NHS Improvement – which brought together Monitor and the Trust Development Authority from the beginning of April – issued a suite of documents to support its costing transformation programme.

These included the delayed Patient-level costing: case for change report, which asserts that the ‘national case for change is well understood and it is commonly accepted that need a better system’. It points at calls for improved data from various ​sources including the National Audit Office, the National Institute for Health and Care Excellence, the Carter report on NHS productivity and the Five-year forward view.

NHS Improvement has argued that the potential £5bn savings targeted in the Carter report can only be achieved ‘by having a detailed understanding of costs at the provider level’. ‘This requires investment,’ the report said. ‘PLICS (patient-level information and costing systems) is the process to identify where practices can be improved.'

The report has compiled a number of case studies to help providers make their own cases for investment locally. The case studies demonstrate where savings have been made by providers already producing patient-level costs. And the report also collates the arguments used by these organisations to win their own local business cases.

NHS Improvement believes that implementation and operational costs range from £138,000 to £288,000 per year, depending on organisational size. This could be offset by existing reference and service-line reporting costs. The costs include a costing team of between two and six whole time equivalents, software and the costs of using the data across an organisation.

NHS Improvement will also need to invest to put systems in place capable of collecting and analysing the far greater levels of detailed data that will be produced.

New costing standards for acute organisations have also been published. These remain non-mandatory and are initially targeted at the six acute trusts taking part in the CTP roadmap partner programme.
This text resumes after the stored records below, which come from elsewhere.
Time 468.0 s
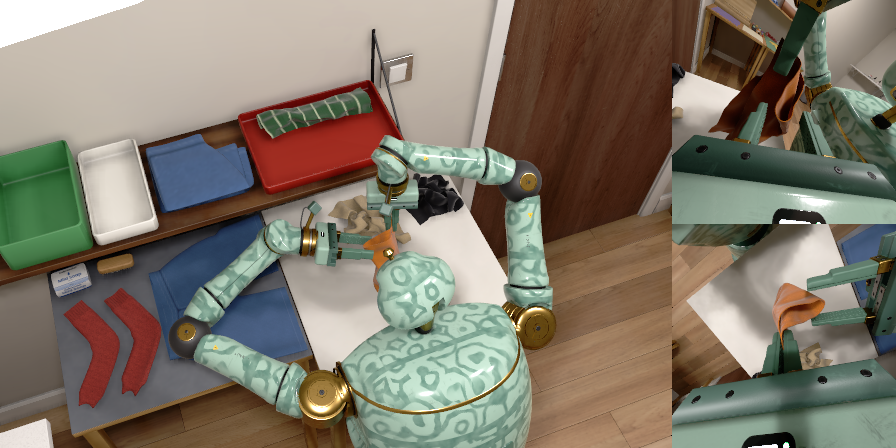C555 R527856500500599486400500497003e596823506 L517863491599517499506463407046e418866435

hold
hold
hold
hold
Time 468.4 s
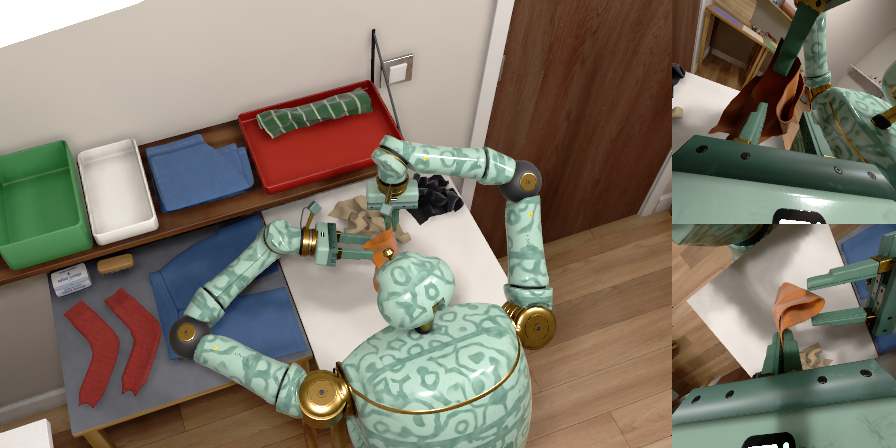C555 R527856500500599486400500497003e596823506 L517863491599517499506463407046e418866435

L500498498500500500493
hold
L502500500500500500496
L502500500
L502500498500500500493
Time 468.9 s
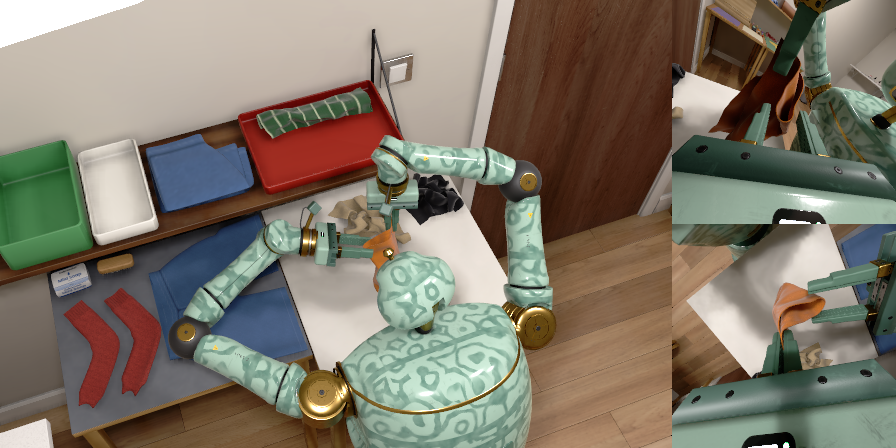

However the standards will be phased in over the next few years – with a five-year timetable covering all sectors.

The first mandatory standards for acute providers will be published in January 2018 to cover the compilation of costs in the 2018/19 financial year – which would be collected in July 2019. The timetable would see mandatory standards published for the mental health and ambulance sectors in January 2019 (for 2019/20), with community providers joining a year later.

The standards underpin NHS Improvement’s new costing process and are broken into five groups:

  • Costing principles (8)
  • Information requirements (2)
  • Costing processes (8)
  • Costing methodologies (9)
  • Costing approaches (5)

The process will see general ledger costs mapped to a cost ledger – providing a single format and starting point. A standard cost ledger will be included in the 2017 standards. The costs ledger is then translated into resources before these are mapped to activities. Activity drivers are then used to map each activity to cost objects – with each driver defined in the standards.

The HFMA also published a toolkit for acute services that aims to help organisations maximise the value of patient level cost data. The toolkit is available for members of the HFMA’s Healthcare Costing for Value Institute.